Xilinx / embeddedsw

Xilinx Embedded Software (embeddedsw) Development
Other
936 stars 1.07k forks source link

Cache incoherency issue in lwip with PS EMAC DMA driver #53

Open mpv89 opened 6 years ago

mpv89 commented 6 years ago

Initially posted on Xilinx forums [1]: there is DMA cache incoherencies when using lwIP and the PS EMAC on a Zynq at high throughput. The problem can be reproduced by following the steps in described in the post [1].

We have a workaround in place where we force lwIP to re-do IP packets checksum and invalidate any that fail. This obviously slows down the CPU and the total throughput but at least we can once again believe that the data we are receiving is valid. A fix would be appreciated however.

[1] https://forums.xilinx.com/t5/Embedded-Processor-System-Design/FreeRTOS-lwip-driver-cache-issues-in-2018-2/td-p/879070

harini-katakam commented 6 years ago

Hi,

Could you please try the following? Xil_DCacheInvalidateRange((UINTPTR)p->payload, rx_bytes); at https://github.com/Xilinx/embeddedsw/blob/master/ThirdParty/sw_services/lwip202/src/contrib/ports/xilinx/netif/xemacpsif_dma.c#L498

This will do an cacheinvalidate on the exact packet before it is passed for processing.

Regards, Harini

mpv89 commented 6 years ago

Hi Harini,

Thank you for your suggestion and I am happy to let you know that it has solved the problem. I ran several iperf tests and lwIP checksums no longer show as invalid.

Thanks, Marcelo

skoehler commented 6 years ago

Is the fix included in 2018.2.2?

harini-katakam commented 6 years ago

No, this is not included in 2018.2. It should be in the next release (2018.3).

wzengerle commented 5 years ago

This fix also solved a similar issue I was having. I just pulled 2108.3 and looked a the code from a fresh bsp create. Sadness... the patch does not appear to have made it into the 2018.3 release.

harini-katakam commented 5 years ago

Hi, this was not included in 2018.3 but will be included in the next release. Meanwhile we will provide an answer record with this patch.

skoehler commented 5 years ago

Is there a reason the fixes are not incorporated into new versions? God knows how many people are building their apps based on this code. Also, the error is not easily detected. We had some checksum errors here and there, but we only noticed because our TCP-based protocol had checksums of its own. That is not typically the case. Did somebody take care and list it as a known issue in the release notes at least?

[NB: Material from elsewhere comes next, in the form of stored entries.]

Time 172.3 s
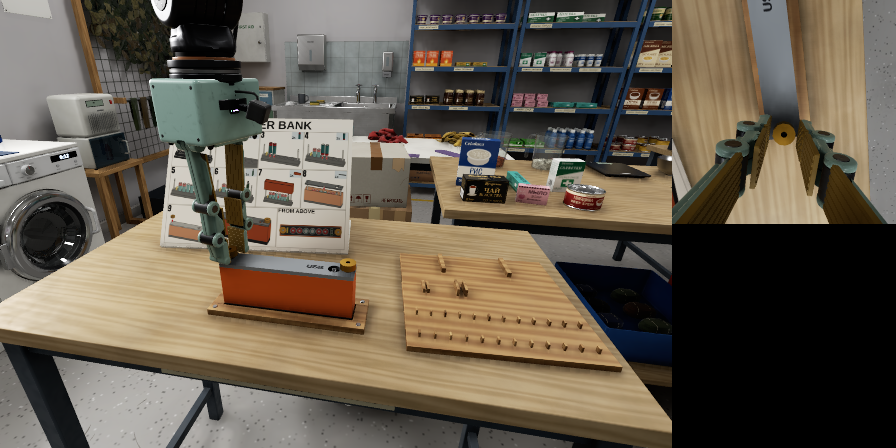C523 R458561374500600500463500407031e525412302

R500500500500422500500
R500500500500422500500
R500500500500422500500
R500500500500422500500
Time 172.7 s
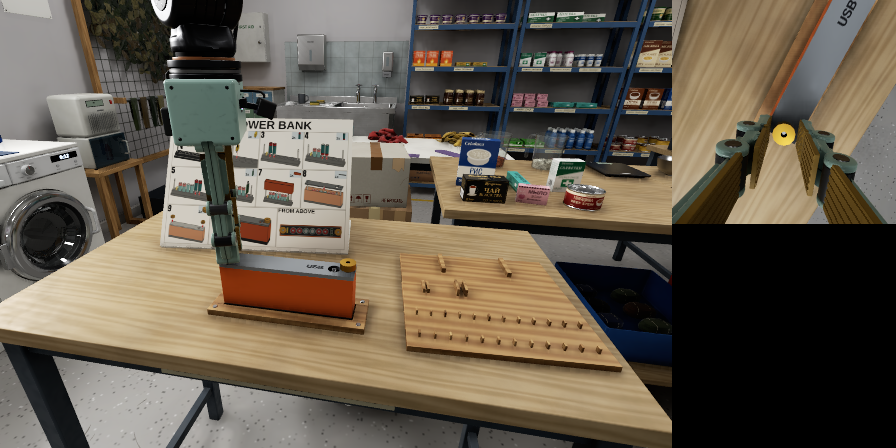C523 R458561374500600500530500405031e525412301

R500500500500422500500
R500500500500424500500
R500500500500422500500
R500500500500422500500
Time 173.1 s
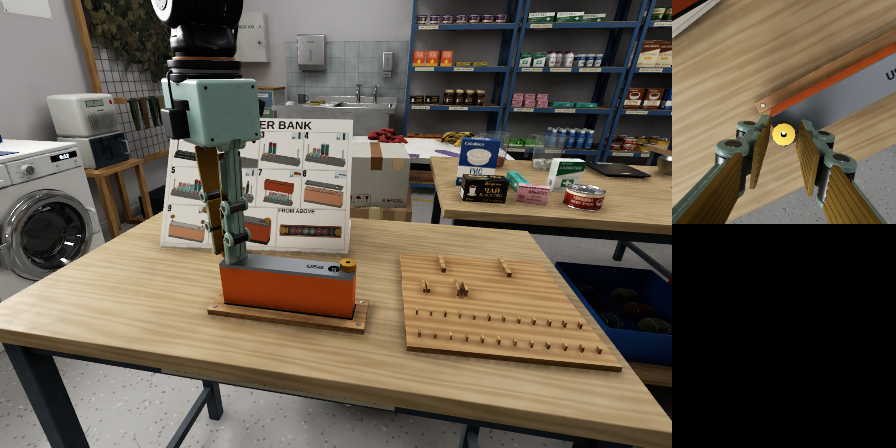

I believe the issue has been around for a long time. I compared xemacpsif_dma.c between lwip141 and lwip202 based versions, and the code is mostly identical.

harini-katakam commented 5 years ago

We're validating this patch at our end for multiple devices as lwip is common to all of them. We'll try to incorporate this into the tree and create an answer record (linked to known issues) at the earliest.

skoehler commented 3 years ago

This bug has been around for more than 2 years now. Is it fixed?

HariniKatakamX commented 3 years ago

It was fixed in 2019. Please see: https://github.com/Xilinx/embeddedsw/commit/7bad37c416c368a1fe81a559fde48843a476fe76 There was an lwip library upgrade; so you'll have to use the lwip211 version: https://github.com/Xilinx/embeddedsw/blame/master/ThirdParty/sw_services/lwip211/src/contrib/ports/xilinx/netif/xemacpsif_dma.c#L507

skoehler commented 3 years ago

Are you saying that you did not fix it for past versions, such as lwip202_v1_2 ? Why? It's a pretty serious bug. Is that a general policy that old versions don't get fixed?

I'm asking because I don't see how the XSDK would allow me to include custom patches in the BSP sources. I believe this is still true for Vitis.

HariniKatakamX commented 3 years ago

Yes, the older version remain the same - this is a general policy on the whole embeddedsw repo. All fixes are added to the next public release on the new version that is incremented. Vitis and SDK both allow custom updates. You can edit the BSP inline or create a "repo" with your local patches on embeddedsw.